Building networks is a complicated process, requiring much analytical thinking and an understanding of multidimensional data. Using programs like Gephi allows for a parsing of complex relationships between this data. I happened to work with Gephi briefly during my foundation seminar of freshman year, but not nearly as in depth as we are now. Initially, working with Gephi in this class was intimidating, as there was so much to learn and it doesn’t seem as user friendly as the previous platforms we have worked with. However, after spending a few days playing with the program and finding new things, I’ve found that Gephi’s many benefits allow for a powerful visualization. I decided to build my own dataset on demographics of the Bucknell Women’s Cross Country team, with the intent of discovering and analyzing the different majors being studied by the women of all four class years as well as finding any trends that there may be within the data. I began the process by sending out a survey to collect the information before creating the CSV file containing the data. At first glance, I immediately noticed biochemistry to be a frequent major. This was exciting for me, as I was interested in how Gephi would work to display this common theme across team members.

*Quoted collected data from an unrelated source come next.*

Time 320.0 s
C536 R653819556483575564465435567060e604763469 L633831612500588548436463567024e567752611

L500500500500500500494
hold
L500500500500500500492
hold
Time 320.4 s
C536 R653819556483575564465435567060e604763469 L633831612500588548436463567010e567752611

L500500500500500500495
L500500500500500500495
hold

Due to Gephi only allowing for a mapping of relationships between the same types of nodes, the process of portraying what I would like the viewers to understand has been particularly difficult for me. When discussing the purpose of nodes and edges, Graham says, “Everything about a network pivots on these two building blocks” (Graham, 202). In networks, nodes can be further defined by attribute rather than seen as just dots. Each individual node is representative of each team member, and the edges refer to the undirected relationships between them. Because the connections I chose to make between people (major) have no beginning or end, the relationships can be considered as “rhizomatic relationships” (Lima 44). Rhizomes acknowledge multiplicity in data. They “connect any point to another in a way that allows for a flexible network to emerge” (Lima 44). Gephi was able to create a flexible network that could I could parse further to produce the relationships I portrayed. I filtered by degree and got an average degree of 28.8, representing the number of edges adjacent to each node.

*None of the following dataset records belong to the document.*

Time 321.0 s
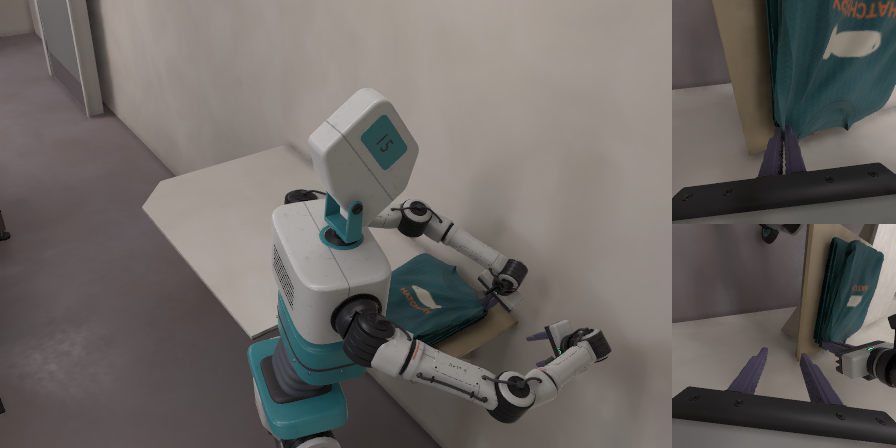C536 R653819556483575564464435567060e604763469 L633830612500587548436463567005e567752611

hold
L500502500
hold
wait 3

There is no modularity in my data set, as all team members were already connected due to being a part of the same team. In a way, the team is it’s own “small world.” Each member (node) is interconnected with one another through an edge, simply because they are apart of the same “world.” When choosing which layout to apply, I began by using the circular layout due to it being simple and easy to understand visually. Graham states, “It is easy to become hypnotized by the complexity of a network, to succumb to the desire of connecting everything and, in doing so, learning nothing” (Graham 201). Therefore, I knew that I wanted my network visualization to be as simple as possible. Nodes are colored based on major. The edges occupying the rest of the visualization are the connections between each member of the team. I then reconstructed the original layout by dragging nodes of the same major and placing them alongside each other to allow for an easier visual of the frequency of each. My network formed the following:


It is clear from this overview that there is a dominant major among team members, which happens to be biochemistry. I can’t infer any reasoning behind this through my data set, but I thought that it was an interesting trend that I knew I wanted to look more closely at. I have learned that because there are no arrows connected to the edges between nodes, the relationships between each node are equally significant, having no direction in the relationships.

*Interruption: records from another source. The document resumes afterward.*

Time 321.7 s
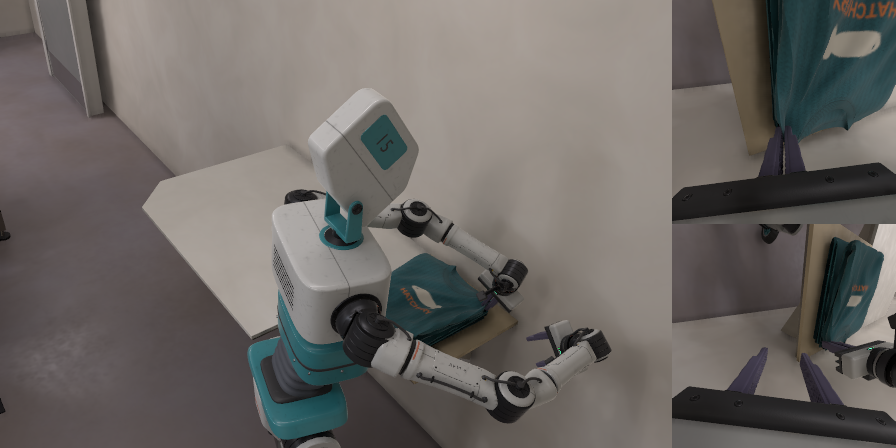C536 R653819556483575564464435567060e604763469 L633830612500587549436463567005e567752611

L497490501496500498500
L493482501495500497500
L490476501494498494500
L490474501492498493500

So that the user can add to the depth of their network, the program allows for a search of metrics that provides more insight into the overall network. I chose to first partition by major which allowed me to visualize how many people belong to each major category. Those who shared the same major had more connections to each other than to those of different majors. Because I chose to look into the frequency of the biochemistry major throughout the team, below is the visualization displaying the nodes directly linked to each other through the biochemistry “edge.” Filtering my data through partitioning by major allowed me to create the following:


I then decided to partition by class year to look at what majors were studied by girls of different years, in particular, biochemistry. Because the nodes are all different colors, I found that of the seven freshmen, no majors were shared:

Of the ten sophomores, biochemistry was a common major between four people, represented by the four pink nodes closely connected to each other.

Of the eight juniors, three of them are studying biochemistry.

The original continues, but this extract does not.